A saga das mulheres e
da cachopada continua. Já falei de como era angariada uma parte do combustível
para as necessidades caseiras: as vides. Mas as vides, além de arderem
depressa, eram uma diminuta fracção do combustível necessário para um ano
inteiro. Pelo que tinha de se recorrer a outros meios para arranjar o resto.
Quando as finanças o permitiam, e fazia-se por isso, comprava-se lenha extraída
das oliveiras por altura da destronca. E aqui falo de destronca, não de limpeza.

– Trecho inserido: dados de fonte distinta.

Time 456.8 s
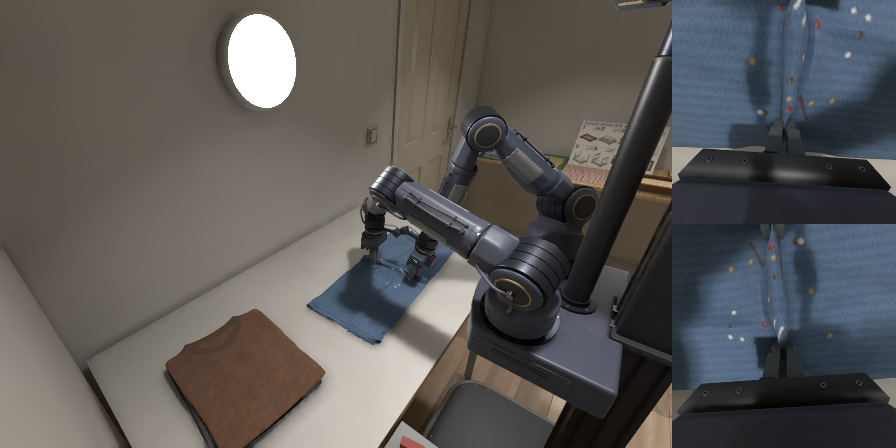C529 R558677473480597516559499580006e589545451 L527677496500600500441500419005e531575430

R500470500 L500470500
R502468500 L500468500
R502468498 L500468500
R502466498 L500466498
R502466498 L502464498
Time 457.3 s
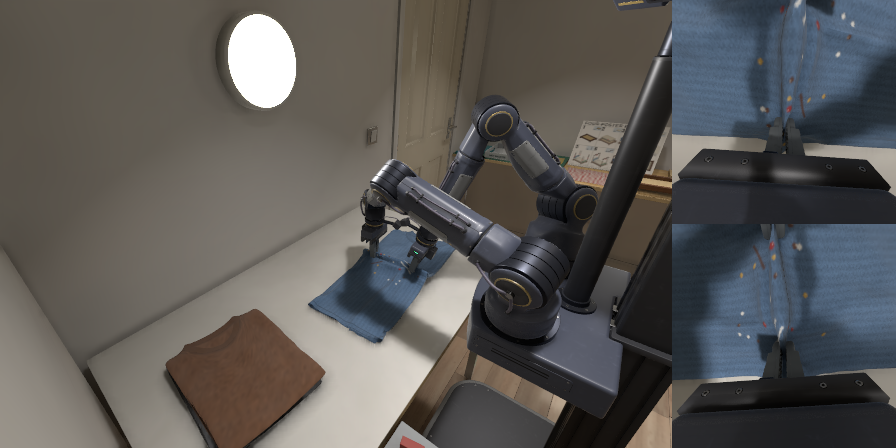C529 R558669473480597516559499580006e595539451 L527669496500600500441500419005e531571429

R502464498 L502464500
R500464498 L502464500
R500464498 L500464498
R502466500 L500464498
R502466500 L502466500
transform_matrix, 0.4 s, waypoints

Com efeito, tendo em vista manter a ramagem viçosa e boa a
produção, em cada período de cinco anos havia esses dois tipos de tratamento às
oliveiras. O processo obedecia ao seguinte esquema:
Ao quinto ano de cada ciclo, as oliveiras eram deixadas apenas com
algumas pernadas, pelo que a principal ferramenta utilizada na operação era o
serrote. No ano seguinte, a produção era quase nula e apanhada à mão (ripada),
para que os ramos novos não sofressem danos. E depois da colheita fazia-se
então uma limpeza: um desbaste dos ramos, de maneira a deixá-los formando uma
copa tanto quanto possível circular, em forma de cálice, nisso se fazendo valer
a perícia do operador, que nesse caso usava muito mais a tesoura de poda que o
serrote. No ano seguinte, a azeitona, já em maior quantidade, mas com uma
produção ainda escassa, voltava a ser ripada. Até nova destronca, a azeitona,
com a produção sempre em crescendo, se bem que dependente das condições
atmosféricas de cada ano, passava geralmente a ser varejada.

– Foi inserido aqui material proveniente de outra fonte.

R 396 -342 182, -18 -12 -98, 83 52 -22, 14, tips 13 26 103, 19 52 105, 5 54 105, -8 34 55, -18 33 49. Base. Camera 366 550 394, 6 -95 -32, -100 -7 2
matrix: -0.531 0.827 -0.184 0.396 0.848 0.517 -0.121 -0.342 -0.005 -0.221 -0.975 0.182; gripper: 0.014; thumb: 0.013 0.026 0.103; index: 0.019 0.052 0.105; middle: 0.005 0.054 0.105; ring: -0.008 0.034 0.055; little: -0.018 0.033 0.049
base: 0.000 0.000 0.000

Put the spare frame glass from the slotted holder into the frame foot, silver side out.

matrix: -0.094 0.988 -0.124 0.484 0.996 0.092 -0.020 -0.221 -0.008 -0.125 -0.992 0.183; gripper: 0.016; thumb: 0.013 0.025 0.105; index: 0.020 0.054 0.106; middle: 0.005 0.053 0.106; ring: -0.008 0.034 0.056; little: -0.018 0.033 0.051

Como os olivais eram muitos e cada um dos grandes proprietários
possuía vários, naturalmente que eles próprios predispunham as coisas para que
as destroncas se intercalassem, por forma a poderem obter uma colheita
equilibrada todos os anos. O que significa que também todos os anos havia lenha
de oliveira à venda. E, portanto, quem o podia fazer, aí ia buscar,
comprando-a, como já disse, uma carrada, pelo menos. Porque nem todos podiam.
Assim como havia um ou outro que podia comprar mais. E comprava. Mesmo entre os
mais pobres, há uns mais pobres que outros. Evidentemente,
como diria o Manuel Cameiro, avô materno de um dos capitães da Revolução dos
Cravos (o Costa Brás) e proprietário que, numa escala de três níveis –
pequenos, médios e grandes – classificarei de pequeno. Donde lhe veio a
aprendizagem do termo, nada usual naquele meio e naquele tempo, não sei. O que
sei é que ele o usava por tudo e por nada e que, por causa disso, o pessoal às
vezes o parodiava.
Voltando à lenha, resta dizer que as vides e a carrada de lenha de
oliveira, quando comprada, não chegavam para as encomendas, como sói dizer-se
(perdõe-se-me o arcaismo), nem coisa que se parecesse. De onde... a necessidade
de roubar (Que palavra feia!) o resto. E que era tarefa (mais uma...) sobretudo
para as mulheres. Onde se pudesse deitar a mão a uns gravetos, a umas raízes
secas (no mato, que ficava para lá da Linha do Norte, pelo menos dois
quilómetros andados), a umas cavacas, para aí se caminhava, de serrote ou sacho
e de corda ou saca, tão disfarçadamente quanto possível e evitando maus
encontros. Era um jogo constante do gato e do rato. E a minha mãe não se livrou
de ter também sido multada uma vez por andar à lenha, por sinal na Requeixada.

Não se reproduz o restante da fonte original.